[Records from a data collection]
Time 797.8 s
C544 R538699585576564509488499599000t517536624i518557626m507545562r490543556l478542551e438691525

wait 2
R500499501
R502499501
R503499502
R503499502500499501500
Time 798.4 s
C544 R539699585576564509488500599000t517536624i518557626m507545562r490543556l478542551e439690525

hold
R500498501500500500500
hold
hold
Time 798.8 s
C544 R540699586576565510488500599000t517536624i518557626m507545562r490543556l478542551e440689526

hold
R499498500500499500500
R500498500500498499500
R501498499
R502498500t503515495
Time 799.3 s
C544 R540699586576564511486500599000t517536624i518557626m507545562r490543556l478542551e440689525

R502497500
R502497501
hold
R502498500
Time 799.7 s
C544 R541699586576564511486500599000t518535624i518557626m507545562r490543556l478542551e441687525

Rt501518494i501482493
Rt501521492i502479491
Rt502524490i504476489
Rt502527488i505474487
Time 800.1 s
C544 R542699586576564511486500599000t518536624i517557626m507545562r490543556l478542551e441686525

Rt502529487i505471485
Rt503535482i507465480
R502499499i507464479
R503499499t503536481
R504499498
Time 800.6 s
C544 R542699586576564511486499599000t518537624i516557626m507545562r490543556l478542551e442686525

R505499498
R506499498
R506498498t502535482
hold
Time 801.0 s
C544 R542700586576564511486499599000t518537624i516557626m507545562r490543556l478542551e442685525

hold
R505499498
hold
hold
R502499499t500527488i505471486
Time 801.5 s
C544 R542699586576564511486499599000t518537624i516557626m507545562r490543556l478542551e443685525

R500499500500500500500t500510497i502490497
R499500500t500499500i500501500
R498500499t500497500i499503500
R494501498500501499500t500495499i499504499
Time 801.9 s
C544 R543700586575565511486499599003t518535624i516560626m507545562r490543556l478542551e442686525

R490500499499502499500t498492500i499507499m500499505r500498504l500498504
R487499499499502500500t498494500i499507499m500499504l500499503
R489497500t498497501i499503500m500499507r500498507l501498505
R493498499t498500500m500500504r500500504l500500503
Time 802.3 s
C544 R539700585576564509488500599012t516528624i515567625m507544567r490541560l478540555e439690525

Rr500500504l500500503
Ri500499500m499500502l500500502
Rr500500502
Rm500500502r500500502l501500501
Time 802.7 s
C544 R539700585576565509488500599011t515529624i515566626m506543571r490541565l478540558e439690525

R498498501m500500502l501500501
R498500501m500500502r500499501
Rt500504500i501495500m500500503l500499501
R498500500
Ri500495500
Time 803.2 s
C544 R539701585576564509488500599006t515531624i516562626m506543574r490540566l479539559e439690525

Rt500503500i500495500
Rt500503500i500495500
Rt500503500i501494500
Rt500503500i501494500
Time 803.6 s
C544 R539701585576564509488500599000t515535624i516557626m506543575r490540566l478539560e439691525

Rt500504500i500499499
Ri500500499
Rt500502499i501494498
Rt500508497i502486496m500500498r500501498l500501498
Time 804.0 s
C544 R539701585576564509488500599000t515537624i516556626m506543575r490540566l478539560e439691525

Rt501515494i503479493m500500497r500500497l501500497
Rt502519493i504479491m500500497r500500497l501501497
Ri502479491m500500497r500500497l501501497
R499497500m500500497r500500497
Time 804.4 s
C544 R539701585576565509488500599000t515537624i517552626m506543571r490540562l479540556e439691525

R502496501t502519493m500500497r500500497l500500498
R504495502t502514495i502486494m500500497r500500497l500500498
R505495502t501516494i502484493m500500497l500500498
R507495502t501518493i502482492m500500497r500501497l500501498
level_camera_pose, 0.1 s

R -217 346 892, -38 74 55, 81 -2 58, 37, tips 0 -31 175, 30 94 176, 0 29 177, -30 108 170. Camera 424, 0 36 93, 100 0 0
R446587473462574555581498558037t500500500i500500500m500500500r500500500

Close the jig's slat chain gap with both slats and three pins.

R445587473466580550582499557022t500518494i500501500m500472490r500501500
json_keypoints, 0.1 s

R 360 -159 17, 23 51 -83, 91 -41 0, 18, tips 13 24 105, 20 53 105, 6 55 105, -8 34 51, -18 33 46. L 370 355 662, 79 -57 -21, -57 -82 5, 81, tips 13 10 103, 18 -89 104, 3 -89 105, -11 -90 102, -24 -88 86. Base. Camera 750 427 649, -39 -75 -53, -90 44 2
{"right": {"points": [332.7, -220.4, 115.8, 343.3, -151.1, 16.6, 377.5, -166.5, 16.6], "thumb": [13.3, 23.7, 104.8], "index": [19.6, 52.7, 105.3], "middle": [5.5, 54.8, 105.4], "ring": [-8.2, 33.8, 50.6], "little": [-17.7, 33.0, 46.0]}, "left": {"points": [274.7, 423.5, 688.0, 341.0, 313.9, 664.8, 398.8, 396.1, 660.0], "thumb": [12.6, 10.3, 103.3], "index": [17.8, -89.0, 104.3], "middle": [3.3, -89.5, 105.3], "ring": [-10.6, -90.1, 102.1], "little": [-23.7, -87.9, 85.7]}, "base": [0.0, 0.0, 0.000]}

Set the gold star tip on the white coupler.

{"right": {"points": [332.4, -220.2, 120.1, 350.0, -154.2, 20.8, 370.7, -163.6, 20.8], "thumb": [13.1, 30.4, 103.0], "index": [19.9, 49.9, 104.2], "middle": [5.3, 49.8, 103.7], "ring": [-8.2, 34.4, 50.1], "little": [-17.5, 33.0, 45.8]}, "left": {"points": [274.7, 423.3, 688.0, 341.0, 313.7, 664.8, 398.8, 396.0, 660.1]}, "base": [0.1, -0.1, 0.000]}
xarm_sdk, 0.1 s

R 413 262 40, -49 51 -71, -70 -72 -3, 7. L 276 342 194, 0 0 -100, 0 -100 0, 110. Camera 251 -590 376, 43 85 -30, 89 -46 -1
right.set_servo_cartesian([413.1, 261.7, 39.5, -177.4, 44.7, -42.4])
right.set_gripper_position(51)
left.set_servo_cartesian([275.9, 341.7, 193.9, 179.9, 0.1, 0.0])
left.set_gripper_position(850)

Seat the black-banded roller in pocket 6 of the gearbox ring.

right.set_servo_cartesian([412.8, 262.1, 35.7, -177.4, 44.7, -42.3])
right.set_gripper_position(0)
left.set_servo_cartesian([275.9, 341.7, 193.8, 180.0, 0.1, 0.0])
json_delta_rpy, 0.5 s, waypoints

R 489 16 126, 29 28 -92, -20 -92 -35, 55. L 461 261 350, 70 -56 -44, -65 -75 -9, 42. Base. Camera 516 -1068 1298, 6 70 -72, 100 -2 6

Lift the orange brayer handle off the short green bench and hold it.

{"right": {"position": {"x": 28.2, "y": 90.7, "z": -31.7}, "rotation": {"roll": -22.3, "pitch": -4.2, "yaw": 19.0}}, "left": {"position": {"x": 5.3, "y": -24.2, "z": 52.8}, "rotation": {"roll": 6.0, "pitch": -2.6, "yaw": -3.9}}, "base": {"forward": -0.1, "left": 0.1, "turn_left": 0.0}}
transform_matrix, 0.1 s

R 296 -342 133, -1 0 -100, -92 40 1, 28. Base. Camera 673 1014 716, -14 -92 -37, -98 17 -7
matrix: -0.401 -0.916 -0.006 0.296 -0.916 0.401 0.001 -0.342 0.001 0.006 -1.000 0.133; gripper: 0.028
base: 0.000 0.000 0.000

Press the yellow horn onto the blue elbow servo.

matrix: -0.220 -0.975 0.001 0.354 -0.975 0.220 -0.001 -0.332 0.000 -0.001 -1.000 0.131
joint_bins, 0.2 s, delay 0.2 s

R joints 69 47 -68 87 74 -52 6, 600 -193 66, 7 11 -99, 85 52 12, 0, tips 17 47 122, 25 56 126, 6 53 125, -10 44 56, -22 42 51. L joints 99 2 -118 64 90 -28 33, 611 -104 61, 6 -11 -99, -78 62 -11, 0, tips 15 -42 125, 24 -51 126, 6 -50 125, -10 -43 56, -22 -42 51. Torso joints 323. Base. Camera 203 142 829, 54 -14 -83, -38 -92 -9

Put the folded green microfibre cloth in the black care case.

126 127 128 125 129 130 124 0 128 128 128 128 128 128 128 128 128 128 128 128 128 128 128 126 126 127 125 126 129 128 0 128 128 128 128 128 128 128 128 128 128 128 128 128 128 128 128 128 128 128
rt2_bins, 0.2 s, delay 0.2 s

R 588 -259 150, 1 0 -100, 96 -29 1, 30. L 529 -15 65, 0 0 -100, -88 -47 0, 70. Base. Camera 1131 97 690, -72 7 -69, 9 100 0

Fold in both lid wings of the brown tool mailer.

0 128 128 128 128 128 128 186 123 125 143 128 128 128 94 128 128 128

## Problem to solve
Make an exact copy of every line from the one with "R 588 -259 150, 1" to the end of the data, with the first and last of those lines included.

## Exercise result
R 588 -259 150, 1 0 -100, 96 -29 1, 30. L 529 -15 65, 0 0 -100, -88 -47 0, 70. Base. Camera 1131 97 690, -72 7 -69, 9 100 0

Fold in both lid wings of the brown tool mailer.

0 128 128 128 128 128 128 186 123 125 143 128 128 128 94 128 128 128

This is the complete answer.